Visto da Bancada
Jorge Paixão (N.º 267)
Fernando Gamito
2018-04-03 12:10:00

19 de maio de 1974. Estádio Dom Manuel de Mello, agora extinto. 30.ª jornada do Campeonato Nacional. Do lado visitado o Barreirense, como visitante o Sporting. O duelo entre ambas estas equipas, que culminou com a conquista do título português por parte do conjunto leonino, após um triunfo por 3-0, foi o encontro que mais marcou o treinador Jorge Paixão, que já passou por SC Braga, Olhanense, Farense, CD Mafra...

“Eu tinha nove anos e foi um jogo a contar para a primeira divisão, no qual o Sporting se sagrou campeão. Esse jogo marcou-me porque eu não tenho amor clubístico, não torço por qualquer clube em especial, aliás sou assim desde novo, mas na altura fiquei um pouco a cair pelo Sporting”, começou por recordar ao Bancada o técnico de 51 anos.

Num encontro que contou com golos de Baltasar, Nélson Fernandes e Héctor Yazalde, foi mesmo o goleador argentino, principal artilheiro do campeonato da época 1973/74, a ficar na memória de Jorge Paixão. "Há uma jogada em que o Yazalde chega ao limite da linha de fundo, na zona onde eu estava, e quando caiu veio contra mim e depois até me deu um toque na cabeça como que a pedir desculpa.
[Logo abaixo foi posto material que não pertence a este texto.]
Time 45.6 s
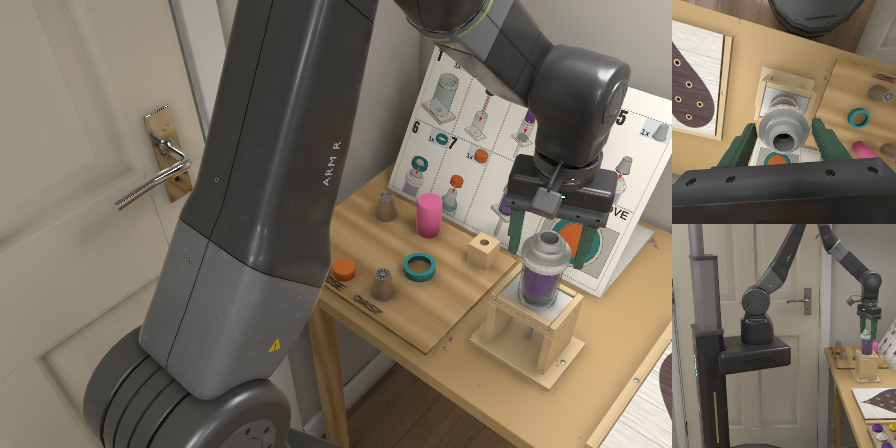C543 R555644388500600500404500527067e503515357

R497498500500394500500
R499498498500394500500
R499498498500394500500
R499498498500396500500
Para mim foi um momento marcante, porque ainda era muito novo e quem estava ali era o Yazalde, um ídolo, num jogo decisivo ali tão perto.”

Numa partida decisiva para o título, visto o Sporting partir para a última ronda com a possibilidade de ser campeão, com o Benfica em perseguição, Jorge Paixão lembrou um costume nos estádios antigamente, que não sucede nos dias que correm. “Naqueles anos, quando eram jogos destes que decidiam um título, normalmente as bancadas enchiam e como os estádios ficavam cheios, os adeptos chegavam a estar inclusive junto às linhas laterais e de fundo.”